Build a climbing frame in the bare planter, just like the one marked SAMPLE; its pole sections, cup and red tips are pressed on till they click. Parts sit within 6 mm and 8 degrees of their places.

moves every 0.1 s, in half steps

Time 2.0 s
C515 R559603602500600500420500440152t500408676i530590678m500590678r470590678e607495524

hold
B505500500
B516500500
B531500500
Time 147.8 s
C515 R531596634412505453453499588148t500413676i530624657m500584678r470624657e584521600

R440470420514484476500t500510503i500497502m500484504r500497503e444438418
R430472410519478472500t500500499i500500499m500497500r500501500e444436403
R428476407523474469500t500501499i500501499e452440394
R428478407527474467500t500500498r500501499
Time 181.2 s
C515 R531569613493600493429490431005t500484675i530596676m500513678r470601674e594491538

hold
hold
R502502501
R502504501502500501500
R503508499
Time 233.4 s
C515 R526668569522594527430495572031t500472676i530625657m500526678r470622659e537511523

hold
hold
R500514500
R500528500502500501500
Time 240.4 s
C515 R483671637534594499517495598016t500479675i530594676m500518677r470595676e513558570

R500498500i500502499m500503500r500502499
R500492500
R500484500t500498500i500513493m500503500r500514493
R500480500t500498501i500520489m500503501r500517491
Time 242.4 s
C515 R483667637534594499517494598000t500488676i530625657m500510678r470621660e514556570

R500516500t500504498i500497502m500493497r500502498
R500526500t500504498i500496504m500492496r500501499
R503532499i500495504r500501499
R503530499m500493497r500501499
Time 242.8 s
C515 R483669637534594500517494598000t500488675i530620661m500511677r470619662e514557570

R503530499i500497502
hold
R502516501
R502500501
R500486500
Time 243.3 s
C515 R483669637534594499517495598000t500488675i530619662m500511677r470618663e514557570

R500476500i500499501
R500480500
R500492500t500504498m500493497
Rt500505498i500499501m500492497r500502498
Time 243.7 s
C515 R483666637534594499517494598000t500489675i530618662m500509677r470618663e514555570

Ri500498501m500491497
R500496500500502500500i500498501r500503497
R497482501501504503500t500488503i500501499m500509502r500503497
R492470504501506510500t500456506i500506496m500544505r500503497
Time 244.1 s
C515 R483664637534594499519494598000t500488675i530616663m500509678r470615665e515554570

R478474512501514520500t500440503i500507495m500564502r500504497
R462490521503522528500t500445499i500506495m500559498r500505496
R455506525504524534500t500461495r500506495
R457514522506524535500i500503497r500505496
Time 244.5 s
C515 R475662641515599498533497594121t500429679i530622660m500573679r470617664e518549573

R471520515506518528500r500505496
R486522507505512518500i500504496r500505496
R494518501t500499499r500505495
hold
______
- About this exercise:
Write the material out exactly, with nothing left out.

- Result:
Build a climbing frame in the bare planter, just like the one marked SAMPLE; its pole sections, cup and red tips are pressed on till they click. Parts sit within 6 mm and 8 degrees of their places.

moves every 0.1 s, in half steps

Time 2.0 s
C515 R559603602500600500420500440152t500408676i530590678m500590678r470590678e607495524

hold
B505500500
B516500500
B531500500
Time 147.8 s
C515 R531596634412505453453499588148t500413676i530624657m500584678r470624657e584521600

R440470420514484476500t500510503i500497502m500484504r500497503e444438418
R430472410519478472500t500500499i500500499m500497500r500501500e444436403
R428476407523474469500t500501499i500501499e452440394
R428478407527474467500t500500498r500501499
Time 181.2 s
C515 R531569613493600493429490431005t500484675i530596676m500513678r470601674e594491538

hold
hold
R502502501
R502504501502500501500
R503508499
Time 233.4 s
C515 R526668569522594527430495572031t500472676i530625657m500526678r470622659e537511523

hold
hold
R500514500
R500528500502500501500
Time 240.4 s
C515 R483671637534594499517495598016t500479675i530594676m500518677r470595676e513558570

R500498500i500502499m500503500r500502499
R500492500
R500484500t500498500i500513493m500503500r500514493
R500480500t500498501i500520489m500503501r500517491
Time 242.4 s
C515 R483667637534594499517494598000t500488676i530625657m500510678r470621660e514556570

R500516500t500504498i500497502m500493497r500502498
R500526500t500504498i500496504m500492496r500501499
R503532499i500495504r500501499
R503530499m500493497r500501499
Time 242.8 s
C515 R483669637534594500517494598000t500488675i530620661m500511677r470619662e514557570

R503530499i500497502
hold
R502516501
R502500501
R500486500
Time 243.3 s
C515 R483669637534594499517495598000t500488675i530619662m500511677r470618663e514557570

R500476500i500499501
R500480500
R500492500t500504498m500493497
Rt500505498i500499501m500492497r500502498
Time 243.7 s
C515 R483666637534594499517494598000t500489675i530618662m500509677r470618663e514555570

Ri500498501m500491497
R500496500500502500500i500498501r500503497
R497482501501504503500t500488503i500501499m500509502r500503497
R492470504501506510500t500456506i500506496m500544505r500503497
Time 244.1 s
C515 R483664637534594499519494598000t500488675i530616663m500509678r470615665e515554570

R478474512501514520500t500440503i500507495m500564502r500504497
R462490521503522528500t500445499i500506495m500559498r500505496
R455506525504524534500t500461495r500506495
R457514522506524535500i500503497r500505496
Time 244.5 s
C515 R475662641515599498533497594121t500429679i530622660m500573679r470617664e518549573

R471520515506518528500r500505496
R486522507505512518500i500504496r500505496
R494518501t500499499r500505495
hold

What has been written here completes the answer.